In summary, this was a terrible idea.

So I reconsidered the 403 to 404 approach and decided to redirect both of /mediawiki/ and /people/ the wiki home page. In the case of /people/ this is not really what they want either, but there is no longer a list of all SPA people and this will give them something.

This was straightforward for /people/.

RewriteCond %{QUERY_STRING} ^$
RewriteRule ^people/?(\.html)?$ /mediawiki/index.php?title=Main_Page [R,L]

In the case of http://www.spaconference.org/mediawiki/ it was slightly more interesting. /mediawiki to /mediawiki/ was already a 301 because of CheckSpelling, and if I put an index.html in the mediawiki directory then it would redirect to that, but I couldn’t use a ^$ redirect. I eventually figured out that this was because there is actually a directory there.

I found that if I put in a Redirect rather than a RewriteRule this worked, e.g.:

Redirect 302 /mediawiki/index.html http://www.spaconference.org/mediawiki/index.php?title=Main_Page`

(index.html doesn’t need to exist for this redirect to work)

However, then I realised that this work shouldn’t be done in that directory and in fact it’s a feature of the mediawiki folder that it doesn’t have an index.html and its homepage is actually the oddly titled index.php?title=Main_Page, so I deleted the Redirect and did the work in the mediawiki .htaccess instead:

RewriteCond %{QUERY_STRING} ^$
RewriteRule ^$ /mediawiki/index.php?title=Main_Page [R,L]

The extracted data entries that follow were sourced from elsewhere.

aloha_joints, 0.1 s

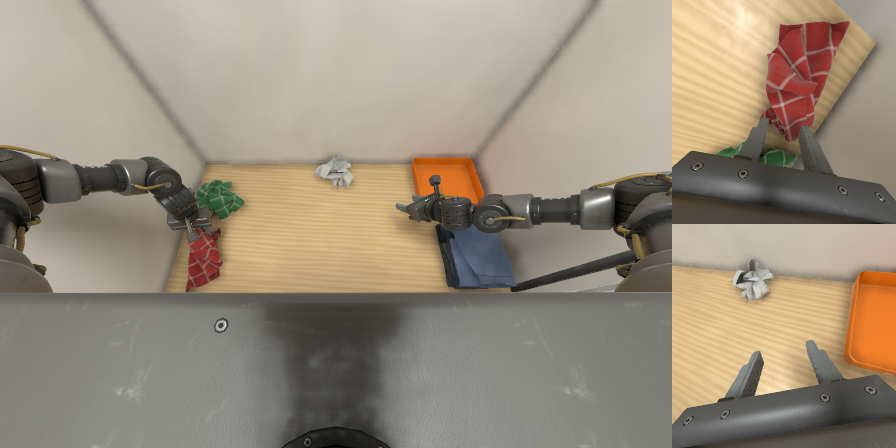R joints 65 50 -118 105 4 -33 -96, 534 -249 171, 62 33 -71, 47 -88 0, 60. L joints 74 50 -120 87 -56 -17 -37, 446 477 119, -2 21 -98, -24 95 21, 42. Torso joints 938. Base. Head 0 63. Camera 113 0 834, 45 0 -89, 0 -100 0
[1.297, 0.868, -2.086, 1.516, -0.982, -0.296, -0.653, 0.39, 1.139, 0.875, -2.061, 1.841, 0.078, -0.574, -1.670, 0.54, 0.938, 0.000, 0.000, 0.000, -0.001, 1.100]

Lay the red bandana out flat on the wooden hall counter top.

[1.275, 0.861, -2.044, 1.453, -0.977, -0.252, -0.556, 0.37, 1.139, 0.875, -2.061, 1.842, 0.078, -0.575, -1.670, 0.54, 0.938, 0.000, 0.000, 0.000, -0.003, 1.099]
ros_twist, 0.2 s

This solves the 403 to 404 issue. But I’m still interested if you can tell me how to redirect 403s to 404s correctly in Apache.

And that is the end of it, I think…

And I think we’re done. MediaWiki has been removed, but all the old outputs and information are preserved at the same URLs. Please do let me know if you spot any issues.

This was a lot of work but it was really fun and I learned far more about .htaccess than I’d ever intended to. I’m happy it’s moved me one step closer to bringing the SPA site up to date.